Berita

Terima Kunjungan Senat Unsika, Unsoed Berbagi Strategi Tata Kelola Organisasi

Universitas Jenderal Soedirman (Unsoed) menerima kunjungan kerja dari jajaran Senat Universitas Singaperbangsa Karawang (Unsika) di Ruang Rapat Rektorat Lantai 3, Gedung Rektorat Unsoed, Rabu (8/4/2026). Pada kunjungan ini, Unsoed berbagi pengalaman terkait penguatan tata kelola kelembagaan dan transformasi perguruan tinggi.

Sekretaris Senat Unsika, Abdul Kosim, Lc., M.M.Pd.  menyatakan bahwa reputasi Senat Unsoed dalam mengelola organisasi menjadi alasan utama kunjungan ini. Ia menekankan bahwa Unsika membutuhkan pendampingan intelektual dalam menghadapi dinamika internal kampus.

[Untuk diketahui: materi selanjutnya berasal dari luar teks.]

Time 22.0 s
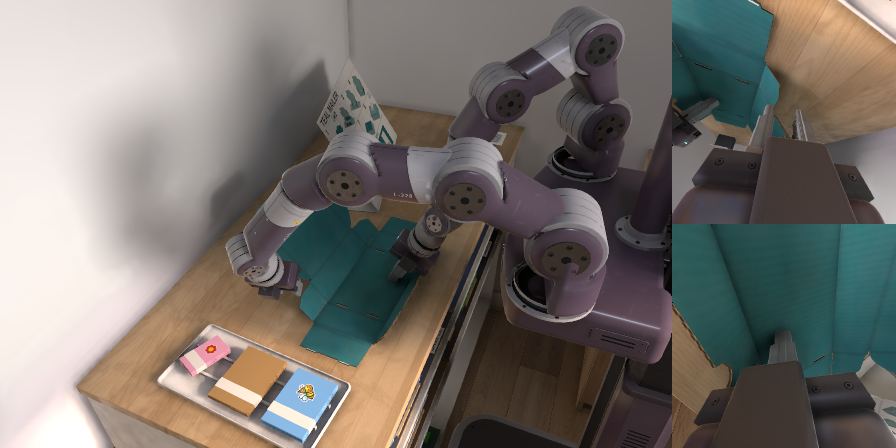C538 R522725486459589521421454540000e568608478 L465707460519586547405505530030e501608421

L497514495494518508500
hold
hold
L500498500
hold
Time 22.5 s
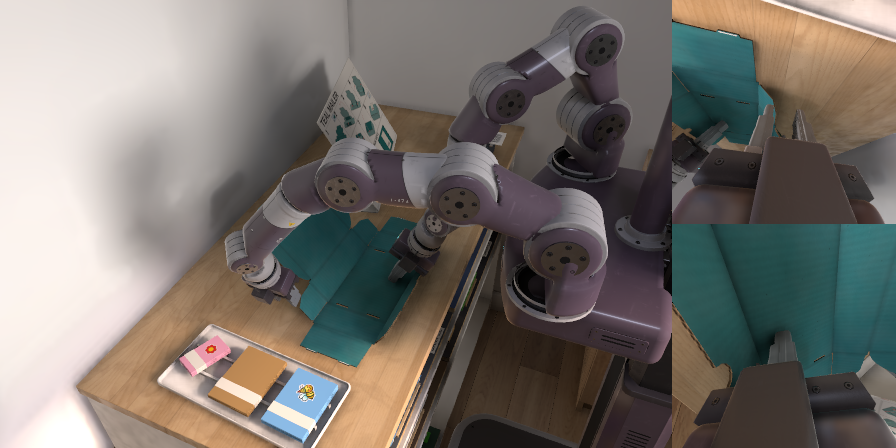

“Kami dari Unsika berkunjung ke Unsoed untuk mendapatkan masukan dan saran karena saat ini kami tengah dalam masa transisi. Walaupun transisi ini sudah berlangsung lama, kami merasa masih perlu belajar banyak dari Unsoed, terutama soal bagaimana mengatur polarisasi dan perkembangan fungsi senat agar lebih optimal,” ujar Sekretaris Senat Unsika.

Menanggapi hal tersebut, Ketua Senat Unsoed, Prof. Dr. Ir.  Mas Yedi Sumaryadi, M.S., memaparkan bahwa kekuatan Senat Unsoed terletak pada landasan hukum  Permendikbud Nomor 28 Tahun 2017 tentang Statuta Unsoed serta aturan turunan dalam Keputusan Rektor Nomor 1874/UN23/PK/2023.

“Struktur Senat Unsoed saat ini terdiri dari 80 anggota. Sebanyak 20 orang merupakan anggota ex-officio dari pimpinan universitas, dekan, hingga ketua lembaga. Sementara 60 orang lainnya adalah perwakilan dosen dari 12 fakultas, di mana setiap fakultas diwakili oleh 3 Guru Besar dan 2 non-Guru Besar,” jelas Prof. Yedi.

Unsoed juga memaparkan pembagian kerja yang spesifik melalui komisi-komisi. Prof. Ir.  Totok Agung Dwi Haryanto, M.P., Ph.D. selaku Ketua Komisi 1 menjelaskan peran 31 Profesor di komisinya yang fokus pada bidang akademik. Sementara itu, Komisi 2 saat ini tengah intensif menyiapkan berbagai regulasi untuk mendukung transisi Unsoed menjadi Perguruan Tinggi Negeri Badan Hukum (PTN BH), termasuk aturan mengenai program studi.

Di sisi lain, Sugiyono, S.Si.Ph.D. yang mewakili Komisi 3 memaparkan fungsi pengawasan yang dijalankan untuk menjaga stabilitas dan kualitas mutu universitas.

Pertemuan ini juga membahas membahas mengenai rencana pembentukan forum senat Universitas PTN BLU. Kegiatan ini ditutup dengan sesi diskusi dan pertukaran informasi. Melalui kunjungan ini, kedua belah pihak berkomitmen untuk terus menjalin komunikasi demi kemajuan pendidikan tinggi di Indonesia.